Modulus of displacement theory is used to determine the stress distribution along the spliced reinforcement bars. The tangent of the relationship between bond stress and displacement (slip) is called the modulus of displacement and gives the basis for the theory. Fig. (1) shows the relation between bond stress and displacement (slip).

Losberg investigated the bond properties of long concrete specimens with pulled, axially embedded reinforcement bars [1]. He used the modulus of displacement theory for the calculation of the stresses and the crack widths. Also, he extended the investigations to the curtailment of reinforcement in accordance with the moment diagram, and the influence of cracks was also studied.

Feldman and Bartlett showed that bond stress magnitude varies along the length of plain reinforcing bars in pullout specimens by using analytical methods and experimental tests [2]. They established analytical relationships between bond stress and slip at the unloaded end of the bar and along the length of the bar. The analytical relationship showed that the bond stress is a function of bar slip, slip is a function of bar force, and bar force is a function of bond stress. Also, they concluded that the maximum load occurs just before slip occurs at the unloaded end of the bar, and the location of the peak bond stress shifts from the loaded end towards the unloaded end of the specimen with increasing applied load.

Thompson et al. studied the anchorage behavior of headed reinforcement in lap splices by experimental tests [3]. They concluded that the stress is transferred between opposing bars in non-contact lap splices through struts acting at an angle to the direction of the bar. Anchorage length in non-contact lap splices could be determined by drawing the struts between opposing bars propagate at an angle of 55° with respect to the bar axis.

Coogler et al. tested two commercially available offset mechanical splice systems in direct tension with the splice both restrained and unrestrained from rotation [4]. They concluded that pullout failure was the most common failure mode observed.
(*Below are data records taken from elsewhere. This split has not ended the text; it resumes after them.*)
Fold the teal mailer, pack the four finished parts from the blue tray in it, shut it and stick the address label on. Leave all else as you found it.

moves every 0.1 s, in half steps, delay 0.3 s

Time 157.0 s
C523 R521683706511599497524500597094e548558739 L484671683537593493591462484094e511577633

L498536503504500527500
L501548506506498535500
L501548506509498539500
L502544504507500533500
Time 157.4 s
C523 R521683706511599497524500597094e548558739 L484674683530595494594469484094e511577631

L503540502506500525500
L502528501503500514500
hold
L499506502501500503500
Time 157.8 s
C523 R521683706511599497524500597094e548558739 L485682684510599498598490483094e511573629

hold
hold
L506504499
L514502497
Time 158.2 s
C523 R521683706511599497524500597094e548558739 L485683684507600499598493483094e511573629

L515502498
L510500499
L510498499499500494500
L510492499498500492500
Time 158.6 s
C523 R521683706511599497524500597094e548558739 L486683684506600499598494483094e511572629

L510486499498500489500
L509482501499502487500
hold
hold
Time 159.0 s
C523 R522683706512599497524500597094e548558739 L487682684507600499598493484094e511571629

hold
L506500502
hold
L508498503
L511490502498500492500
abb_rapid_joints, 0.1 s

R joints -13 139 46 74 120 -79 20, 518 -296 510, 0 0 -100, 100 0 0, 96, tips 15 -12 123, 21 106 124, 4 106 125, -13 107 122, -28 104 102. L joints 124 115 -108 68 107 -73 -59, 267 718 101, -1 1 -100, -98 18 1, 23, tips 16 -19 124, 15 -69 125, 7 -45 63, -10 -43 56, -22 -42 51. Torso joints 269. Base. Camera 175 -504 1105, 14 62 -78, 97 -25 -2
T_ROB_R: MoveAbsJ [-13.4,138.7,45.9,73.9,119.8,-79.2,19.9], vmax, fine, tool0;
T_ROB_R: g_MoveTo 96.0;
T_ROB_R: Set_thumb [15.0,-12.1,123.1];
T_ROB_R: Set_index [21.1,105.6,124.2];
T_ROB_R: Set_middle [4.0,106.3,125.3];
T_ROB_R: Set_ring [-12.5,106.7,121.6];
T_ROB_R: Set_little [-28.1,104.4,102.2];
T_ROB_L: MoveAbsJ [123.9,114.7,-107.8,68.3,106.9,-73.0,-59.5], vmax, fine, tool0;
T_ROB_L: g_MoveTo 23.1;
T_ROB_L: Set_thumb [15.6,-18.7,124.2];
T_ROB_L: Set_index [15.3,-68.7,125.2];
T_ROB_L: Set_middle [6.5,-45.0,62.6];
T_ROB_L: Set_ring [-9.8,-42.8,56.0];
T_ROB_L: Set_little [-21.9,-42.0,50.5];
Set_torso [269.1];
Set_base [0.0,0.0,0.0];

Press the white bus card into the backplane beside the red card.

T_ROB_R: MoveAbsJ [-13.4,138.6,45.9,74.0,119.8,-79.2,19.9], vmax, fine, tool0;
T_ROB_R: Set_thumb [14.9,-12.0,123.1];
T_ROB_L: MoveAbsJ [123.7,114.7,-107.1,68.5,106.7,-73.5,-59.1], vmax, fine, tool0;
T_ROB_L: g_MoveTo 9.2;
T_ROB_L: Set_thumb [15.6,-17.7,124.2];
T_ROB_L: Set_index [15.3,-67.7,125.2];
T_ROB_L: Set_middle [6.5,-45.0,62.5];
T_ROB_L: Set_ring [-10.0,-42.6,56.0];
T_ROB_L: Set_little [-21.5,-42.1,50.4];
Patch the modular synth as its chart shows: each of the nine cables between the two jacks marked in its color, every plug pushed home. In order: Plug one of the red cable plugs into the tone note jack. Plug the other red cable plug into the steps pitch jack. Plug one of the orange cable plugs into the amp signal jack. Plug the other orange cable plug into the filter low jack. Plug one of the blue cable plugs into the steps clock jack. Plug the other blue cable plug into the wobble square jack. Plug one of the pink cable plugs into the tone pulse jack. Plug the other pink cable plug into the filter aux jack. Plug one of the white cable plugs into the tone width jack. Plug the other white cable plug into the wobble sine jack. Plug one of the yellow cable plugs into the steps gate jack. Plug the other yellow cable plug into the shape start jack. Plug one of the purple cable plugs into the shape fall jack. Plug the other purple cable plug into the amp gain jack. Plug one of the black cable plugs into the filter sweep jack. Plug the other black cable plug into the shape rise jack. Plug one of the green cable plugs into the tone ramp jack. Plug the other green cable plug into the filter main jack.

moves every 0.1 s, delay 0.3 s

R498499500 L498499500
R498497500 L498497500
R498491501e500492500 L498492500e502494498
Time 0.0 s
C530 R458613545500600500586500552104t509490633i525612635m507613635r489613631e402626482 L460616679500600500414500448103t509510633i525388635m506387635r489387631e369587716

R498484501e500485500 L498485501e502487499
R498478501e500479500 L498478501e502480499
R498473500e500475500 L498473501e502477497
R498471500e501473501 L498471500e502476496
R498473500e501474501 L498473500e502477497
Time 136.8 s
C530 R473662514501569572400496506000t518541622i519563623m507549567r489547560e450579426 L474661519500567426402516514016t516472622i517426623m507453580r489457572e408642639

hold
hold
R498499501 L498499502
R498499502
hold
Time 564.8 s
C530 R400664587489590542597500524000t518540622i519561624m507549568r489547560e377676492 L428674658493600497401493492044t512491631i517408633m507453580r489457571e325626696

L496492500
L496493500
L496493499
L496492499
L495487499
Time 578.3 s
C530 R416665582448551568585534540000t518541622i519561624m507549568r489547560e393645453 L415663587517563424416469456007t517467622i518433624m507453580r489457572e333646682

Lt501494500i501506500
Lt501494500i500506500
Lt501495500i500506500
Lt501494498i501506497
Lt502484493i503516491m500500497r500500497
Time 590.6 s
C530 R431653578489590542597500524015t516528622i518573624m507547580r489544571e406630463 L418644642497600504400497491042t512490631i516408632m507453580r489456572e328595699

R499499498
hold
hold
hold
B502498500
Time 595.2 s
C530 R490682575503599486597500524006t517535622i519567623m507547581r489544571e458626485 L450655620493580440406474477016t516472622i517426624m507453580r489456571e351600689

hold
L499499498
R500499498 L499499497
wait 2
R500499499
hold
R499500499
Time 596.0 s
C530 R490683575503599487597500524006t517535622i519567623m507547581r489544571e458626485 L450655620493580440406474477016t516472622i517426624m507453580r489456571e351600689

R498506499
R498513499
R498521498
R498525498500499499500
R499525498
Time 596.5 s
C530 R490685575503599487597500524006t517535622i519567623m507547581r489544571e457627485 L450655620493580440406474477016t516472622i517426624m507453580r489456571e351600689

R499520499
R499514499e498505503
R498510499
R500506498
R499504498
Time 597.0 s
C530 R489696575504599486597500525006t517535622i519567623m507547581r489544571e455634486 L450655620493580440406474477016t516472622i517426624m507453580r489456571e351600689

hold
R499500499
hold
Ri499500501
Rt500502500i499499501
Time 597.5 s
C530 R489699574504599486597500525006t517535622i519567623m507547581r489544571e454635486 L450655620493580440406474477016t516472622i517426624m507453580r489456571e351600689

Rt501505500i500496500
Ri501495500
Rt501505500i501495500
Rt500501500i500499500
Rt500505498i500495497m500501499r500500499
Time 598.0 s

This mode of failure results in a decrease in apparent ultimate stress for the system because of the inability to develop the full strength of the cross-section. A 345 MPa stress range for fatigue testing results in fatigue-induced reinforcing bar rupture at a very low number of cycles. A more reasonable stress range of 138 MPa is suggested for assessing the performance of this type of splice. Also, for all in-place testing, concrete was unable to properly confine the offset splice near ultimate load levels.

Feldman and Bartlett concluded that there is a complicated interaction between flexural and shear behavior, band stress, and cracking two full-scale T-beams, 4.2m long with a/d=7.5 were tested in four-point loading [5]. Both were reinforced with plain hollow steel bars that had roughened surfaces to simulate bars found in historic structures. The flexural reinforcement ratios were 0.33% for the HSS bar and 0.98% for plane bars. Arch action initiated in the beam reinforced with plane bars due to loss of bond in the constant shear region near midspan when the applied load reached 60% of its maximum value. The beam reinforced with the HSS bars had lesser bond demand, and arch action due to bond loss did not initiate in the beam until the maximum load was achieved. Also, when shear is carried by beam action, bond demand is greatest within the elastic-uncracked region adjacent to the first flexural crack.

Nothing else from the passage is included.